Joel made his operatic debuts as a boy treble at the Royal Opera House, English National Opera and Glyndebourne, playing Cobweb in Britten’s A Midsummer Night’s Dream, one of Die Zauberflöte’s Drei Knaben, and peasant-child in Puccini’s Turandot. In oratorio he performed as the boy-king Joas in Handel’s Athalia with Paul McCreesh and toured with the Monteverdi Choir and Sir John Eliot Gardiner.

In concert, he has performed Stravinsky’s Renard at the Prinzregententheater Munich and Threni with the London Philharmonic Orchestra, both conducted by Vladimir Jurowski, Cilea’s Adriana Lecouvreur at the Verbier Festival, conducted by Valery Gergiev, Mozart’s Requiem with the Noord Nederlands Orkest, Gerald Finzi’s Dies Natalis with EuropaMusicale Festival Strings in Munich, Verdi’s Otello (Act One) with the Cambridge University Musical Society conducted by Richard Farnes, Pärt’s Passio with the Choir of King’s College Cambridge conducted by Stephen Cleobury, Bach’s St John and St Matthew Passions with Merton College Choir, Oxford, Handel’s Messiah with Bedford Choral Society, as well as performances throughout the UK of Mozart’s Requiem and Cavalli’s Magnificat, Haydn’s Creation, Handel’s Acis and Galatea, Vivaldi’s Magnificat and Gabrieli’s In Ecclesii. As a member of the Choir of King’s College Cambridge, Joel took part in numerous international tours, recordings and radio and television broadcasts.

As recitalist he has appeared at the Oxford Lieder Festival, Leeds Lieder, the Barber Institute at Birmingham University, the Leeds University International Concert Series, the Victoria Rooms in Bristol and at Wigmore Hall, broadcast live on BBC Radio 3.

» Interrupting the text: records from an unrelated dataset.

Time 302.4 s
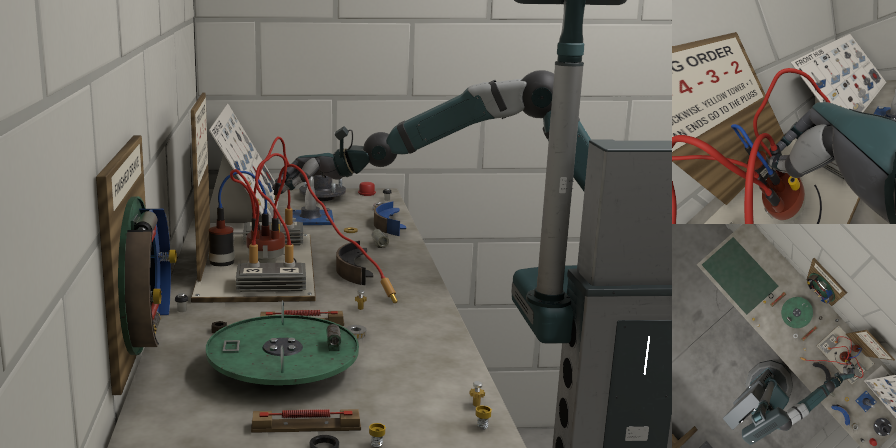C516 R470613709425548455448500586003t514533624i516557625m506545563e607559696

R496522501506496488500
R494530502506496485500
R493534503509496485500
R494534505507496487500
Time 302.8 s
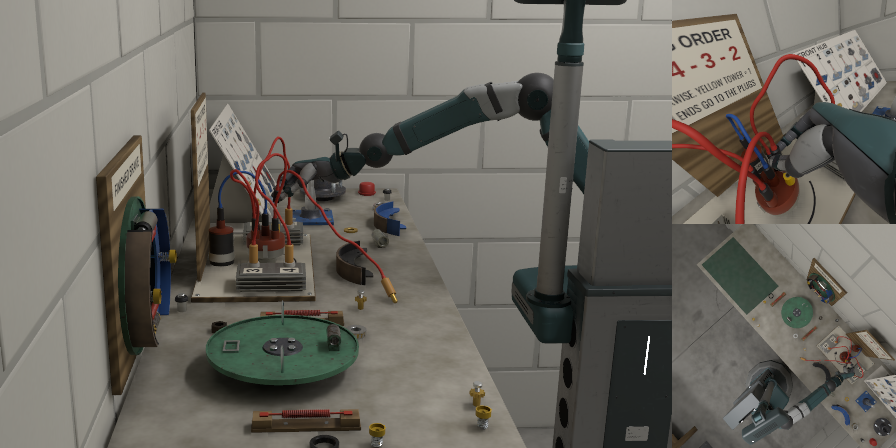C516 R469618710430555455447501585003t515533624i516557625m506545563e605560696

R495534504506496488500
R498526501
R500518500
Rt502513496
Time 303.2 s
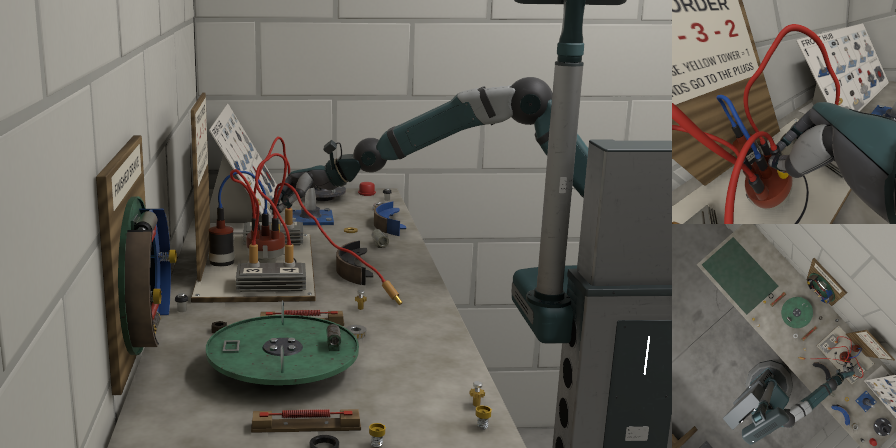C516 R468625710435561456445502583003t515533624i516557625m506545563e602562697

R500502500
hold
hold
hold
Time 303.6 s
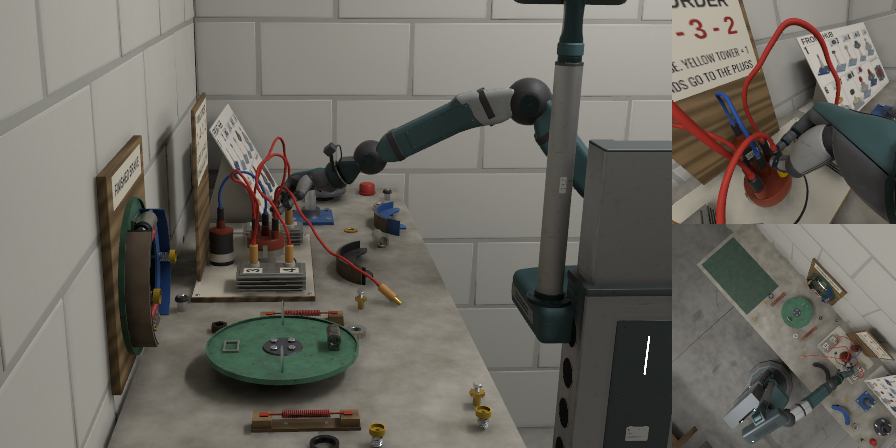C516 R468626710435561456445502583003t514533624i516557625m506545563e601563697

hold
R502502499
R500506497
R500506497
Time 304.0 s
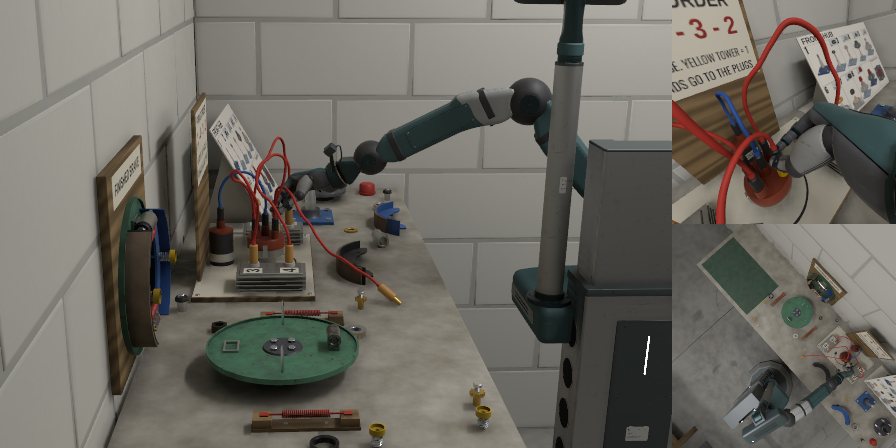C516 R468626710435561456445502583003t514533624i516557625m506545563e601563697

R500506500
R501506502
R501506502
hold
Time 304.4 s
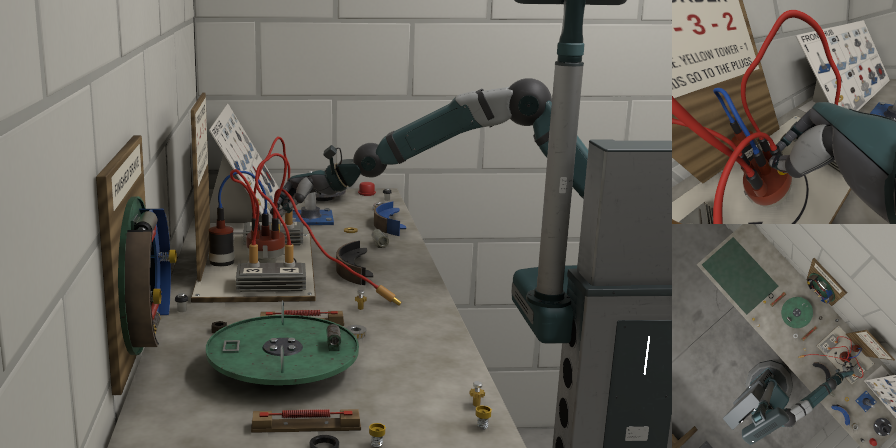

Joel is the recipient of the Somerset Song Prize, the Sir Anthony Lewis Memorial Prize, the Sidney Sussex Lieder Competition, second prize in the Maureen Lehane Vocal Awards, and third prize in the Brooks-van der Pump English Song competition and the Joan Chissell Schumann competition. He was a Pembroke Lieder Scholar with Joseph Middleton and a finalist in the 2019 Royal Overseas League Competition.

There’s not a weak link to be heard, but woodland laurels are shared between Timothy Morgan’s rhetorical Oberon, every phrase coaxed into thoughtful musical shape, Harriet Eyley’s full-blooded Tytania and Joel Williams’s radiant Lysander, who all give the pros up the road at the Coliseum a run for their money.
— Alexandra Coghlan | The Spectator
Joel’s elegant tenor was total pleasure
— Peter Reed, classicalsource.com
All the cast turned in outstanding performances. All of the voices sparkled in the Britten Theatre... Special mention to Joel Williams for a well-observed and brilliantly obsequious Mr Upfold, brimming with awkward mannerisms belying a darker secret.
— Jon Jacob, thoroughlygood.me
The voices complemented each other perfectly – [Edward] Grint warm and mellifluous, [Thomas] Hobbs bright and edgy – and when they were joined by Joel Williams, the tenor Evangelist, for the trial before Pilate, the variance in timbres created a sublime example of minimalist contrast.